The suspect was ninety-two, a widower, and living in Ipswich. “When we realised how old he was, we didn’t have the time to waste,” says Smith. “It was a full team effort.” In the period between the DNA match and Headley’s arrest, the team pored over every single one of the thousands original accounts and records.
For a while, it was like living in two eras. “Just looking at all the photographs, seeing an old lady’s house in 1967,” says Smith. “The witness statements. The way they describe people. Nowadays, it would typically be different. There are so many generational differences.”
Understanding the Victim
Smith felt she came to understand the victim, too. “Louisa was such a big character,” she says. “Lots of people were saying that they saw her on the doorstep every day. She was twice widowed, estranged from her family, but she remained social. She had a group of women who used to meet and gossip – and those were the women who realised something was amiss.”
Most of the team’s days were spent analyzing documents. (“Vast quantities of paperwork. It wouldn’t make compelling television.”) The team also spoke with the doctor, now eighty-nine, who had been at the crime scene. “He remembered every detail from that day,” says Smith. “He said: ‘I’ve been a doctor all my life and seen a lot of dead bodies but that’s the only one that had been murdered. That stays with you.’”
A Pattern of Crimes
Headley’s previous convictions seemed to leave little question of his guilt. After the 1967 murder, he had moved, and in the late 1970s he had pleaded guilty to raping two elderly women, again in their own homes. His victims’ harrowing statements from that earlier trial gave some insight into the victim’s last moments.

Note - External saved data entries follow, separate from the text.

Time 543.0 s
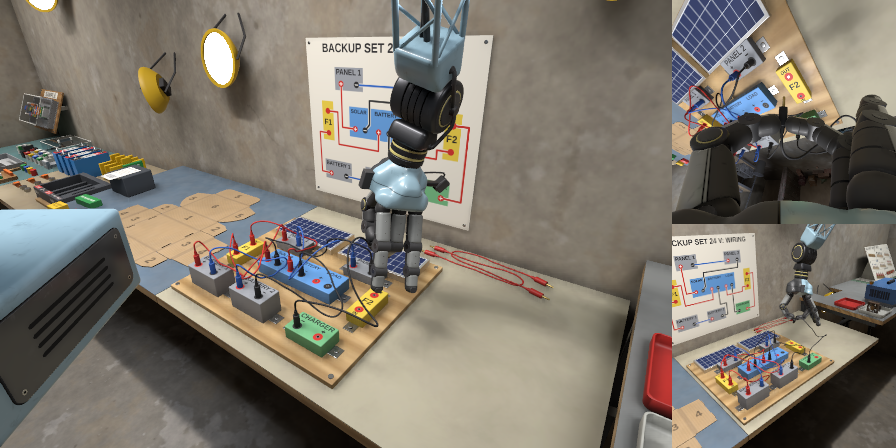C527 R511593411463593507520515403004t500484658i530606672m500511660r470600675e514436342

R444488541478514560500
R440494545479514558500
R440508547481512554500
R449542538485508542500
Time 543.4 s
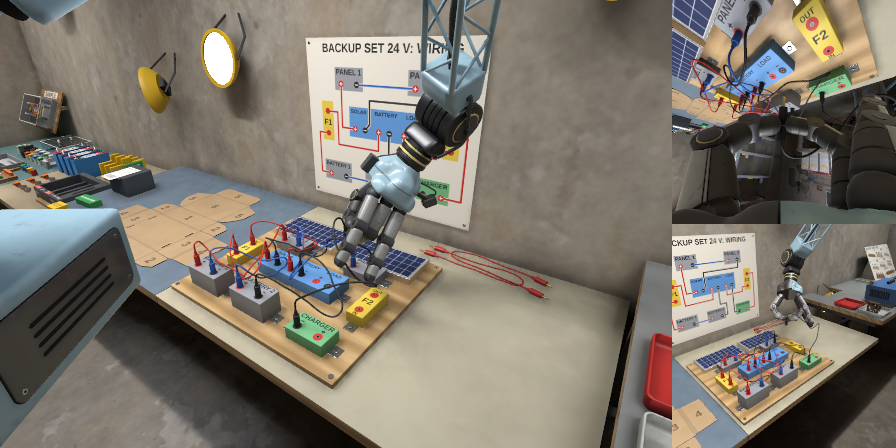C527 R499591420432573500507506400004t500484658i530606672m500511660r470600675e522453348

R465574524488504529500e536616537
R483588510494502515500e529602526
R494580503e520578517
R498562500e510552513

“He threatened to strangle one and he threatened to smother the other with a cushion,” says Smith. Both women fought back. Though Headley was initially sentenced to life, he challenged the verdict, supported by a mental health professional who stated that Headley was not behaving normally. “It went from a life sentence to a shorter term,” says Smith.
Securing Justice
Smith was there for Headley’s arrest. “I knew what he looked like, I knew he was going to be 92, and I also knew how compelling the proof was,” she says. The team feared that the arrest would trigger a health crisis. “We were uncovering the darkest secret he’d kept hidden for sixty years,” says Smith.
Yet everything was able to proceed. The trial took place, and the victim’s living relative had been contacted by specialist officers. “Mary had believed it was never going to be solved,” says Smith. For the family, there had also been a sense of shame about the nature of the crime.

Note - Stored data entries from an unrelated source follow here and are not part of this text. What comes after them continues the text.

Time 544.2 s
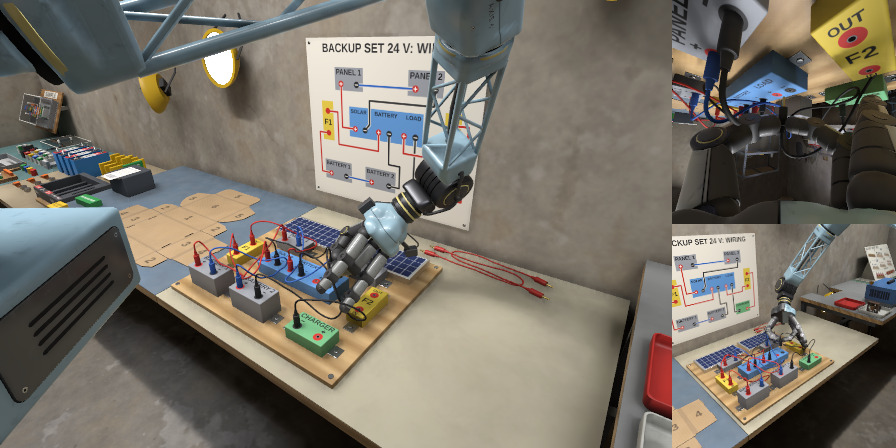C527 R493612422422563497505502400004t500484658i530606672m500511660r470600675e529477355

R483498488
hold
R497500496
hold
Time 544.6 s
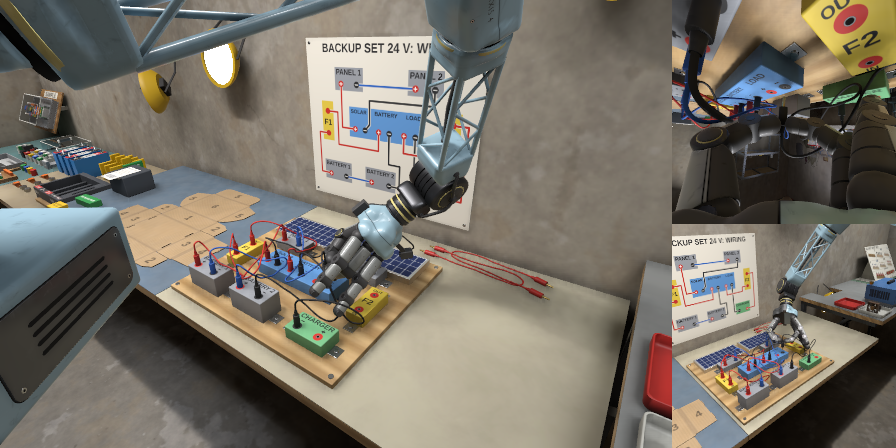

“Rape is massively underreported now,” says Smith, “but in the mid-20th century, how many elderly ladies would ever tell anyone this had happened?”

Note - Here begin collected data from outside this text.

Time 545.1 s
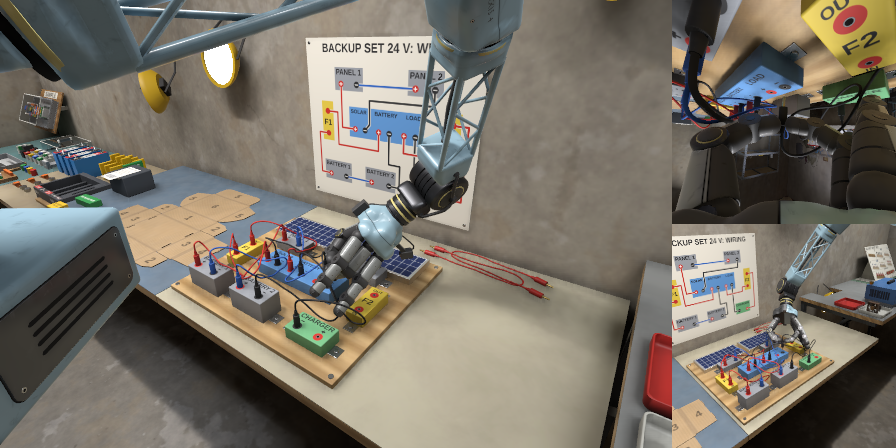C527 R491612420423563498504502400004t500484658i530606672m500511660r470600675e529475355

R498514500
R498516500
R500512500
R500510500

Headley was told at sentencing that, for all practical purposes, he would remain incarcerated. He would spend his life behind bars.
A Lasting Impact
For Smith, it has been a unique case. “It just feels distinct, I don’t know why,” she says. “With current investigations, the process is very reactive. With this case you’re proactive, the urgency is only from yourself. It started with me trying to get someone to take some interest of that box – and I was able to see it through right until the end.”
She is confident that it is not the last resolution. There are approximately one hundred and thirty cold cases in the archives. “We’ve got so much more to do,” she says. “We have a number of murders that we’re re-examining – we’re constantly sending things to forensics and following other lines of inquiry. We’ll be forever unlocking the past.”